Jamaica Gleaner
Published: Friday | June 5, 2009
Home : Business
Higher cost of business cuts Carreras profit

Marcus Steele, financial director, Carreras Limited. - File

Carreras Limited has posted a near $4.3 billion one-off gain, identified only as 'distribution from subsidiaries' but the funds have had no impact on its bottom line.

The funds - which appear on the 'company' profit and loss statement but not the group accounts - on the face of it doubled the profits of Carreras the company.

But Carreras the group actually ended its financial year at March 31, 2009, with much lower profits.

Bottom-line income on the 'group' accounts was half a billion lower, falling from $4 billion or $8.24 per share to $3.5 billion or $7.27 per share, year-on-year.

In-and-out entries

The 'company', on the other hand, reported profit of $7.4 billion, more than double the $3.6 billion in bottom-line income reported in 2008.

Financial director Marcus Steele said the $4.3 billion entry was treated as an 'elimination', representing funds that were paid out to shareholders.

It's an 'in-and-out' entry," Steele said yesterday.

The monies included the special distribution made to shareholders after the Tax Audit and Assessment Department's phyrric victory over Carreras in a tax fight that denied the treasury more than $3.4 billion of penalty that the tax department had imposed on an inter-company transfer of funds involving the now dormant cigarette manufacturing subsidiary.

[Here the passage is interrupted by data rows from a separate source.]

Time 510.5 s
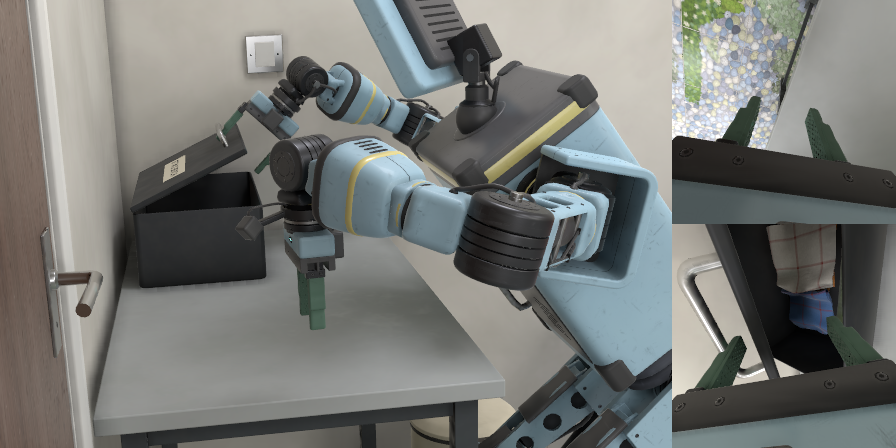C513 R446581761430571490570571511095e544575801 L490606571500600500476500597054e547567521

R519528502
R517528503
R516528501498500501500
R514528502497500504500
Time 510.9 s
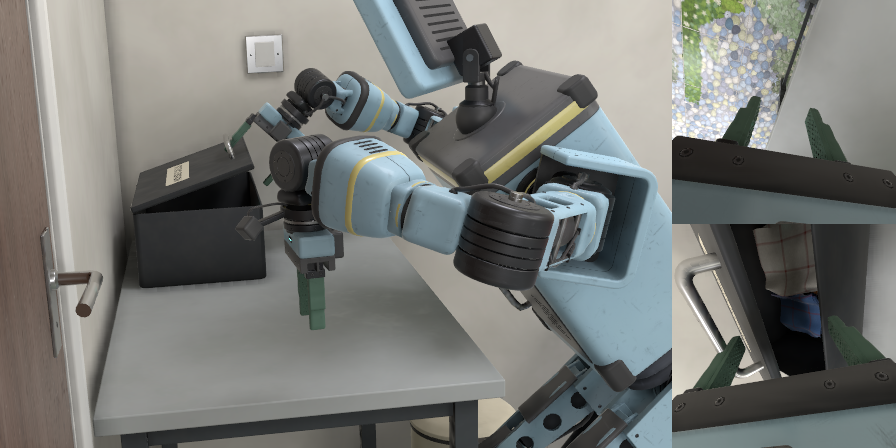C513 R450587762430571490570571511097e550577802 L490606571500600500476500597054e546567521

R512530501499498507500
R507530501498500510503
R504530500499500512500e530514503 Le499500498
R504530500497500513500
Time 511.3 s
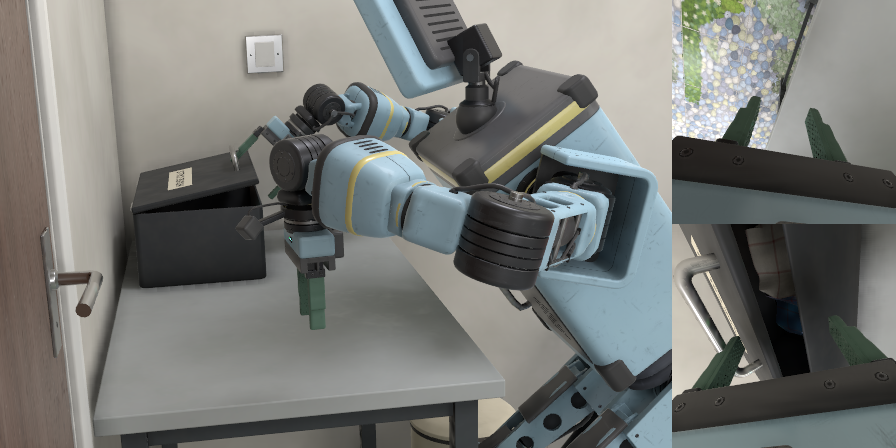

TAAD won the legal argument that the transfer was tantamount to a loan and taxable, and got a judgement of $2.17 billion plus another $100 million from the five per cent penalty charge allowed by the court.

Special distribution

The special distribution to shareholders pushed dividends paid by Carreras to a record $7 billion, some $4 billion was noted as intra-group transfers that Steele said would have been remitted to parent British American Tobacco, which owns 50.4 per cent of Carreras.

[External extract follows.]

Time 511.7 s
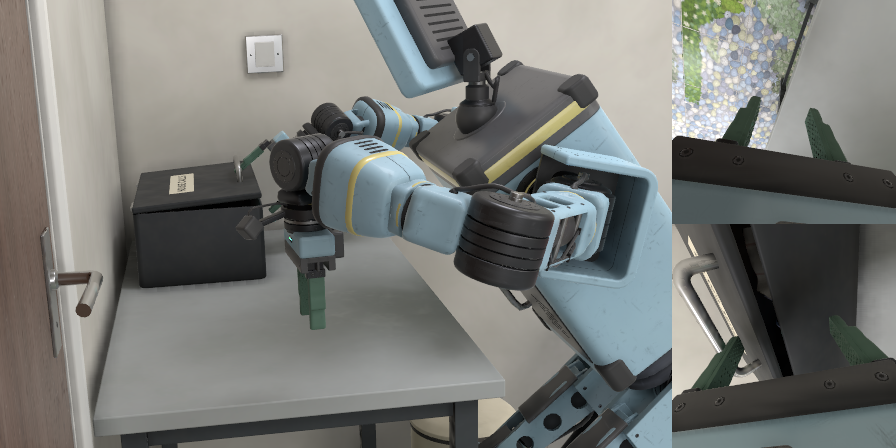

The distributions were also reflected on the company's balance sheet.

Carreras liquidated $2.9 billion of repos, while its stash of cash was down by $1.4 billion, totalling $4.3 billion of current assets.

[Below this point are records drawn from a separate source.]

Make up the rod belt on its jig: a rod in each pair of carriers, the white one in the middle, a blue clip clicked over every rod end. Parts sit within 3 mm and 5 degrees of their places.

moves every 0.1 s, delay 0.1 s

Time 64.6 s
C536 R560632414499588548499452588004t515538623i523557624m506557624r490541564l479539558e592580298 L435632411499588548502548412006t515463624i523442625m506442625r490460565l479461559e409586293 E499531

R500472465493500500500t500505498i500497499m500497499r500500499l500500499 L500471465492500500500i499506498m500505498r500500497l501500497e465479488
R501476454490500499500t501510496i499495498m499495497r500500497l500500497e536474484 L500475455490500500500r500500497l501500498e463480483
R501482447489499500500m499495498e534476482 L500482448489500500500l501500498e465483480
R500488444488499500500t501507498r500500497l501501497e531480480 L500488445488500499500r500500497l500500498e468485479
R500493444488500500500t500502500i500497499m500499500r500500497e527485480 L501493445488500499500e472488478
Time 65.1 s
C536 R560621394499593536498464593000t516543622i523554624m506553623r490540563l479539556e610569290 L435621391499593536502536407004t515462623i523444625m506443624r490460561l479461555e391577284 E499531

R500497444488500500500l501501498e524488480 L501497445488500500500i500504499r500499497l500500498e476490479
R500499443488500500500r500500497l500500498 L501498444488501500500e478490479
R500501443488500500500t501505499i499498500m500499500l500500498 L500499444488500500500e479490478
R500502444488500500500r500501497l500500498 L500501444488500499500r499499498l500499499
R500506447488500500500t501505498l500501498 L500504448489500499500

There is on the other side of the group's balance sheet a similar decline in the company's net worth, which is down to $3.47 billion, from $7.77 billion.

Group assets fell from $8.5 billion to $3.8 billion as a result.

Carreras' lower profits at March 2009 were forewarned by the company, which in its third quarter, said it expected future performance to be weighed down by the increase in the special consumption tax on tobacco, continued rivalry from illicitly imported cigarettes, and inflation and foreign exchange risk.

The company raised prices to boost top line revenue, gaining almost two billion more in sales, from $9 billion in FY 2008 to $10.9 billion in the reporting period.

The costs incurred in building inventory and moving the product to market outpaced the revenues gains by $100 million; that plus higher marketing and administrative costs cut operating profit from $5.8 billion to $5.2 billion, and profit after tax by half a billion.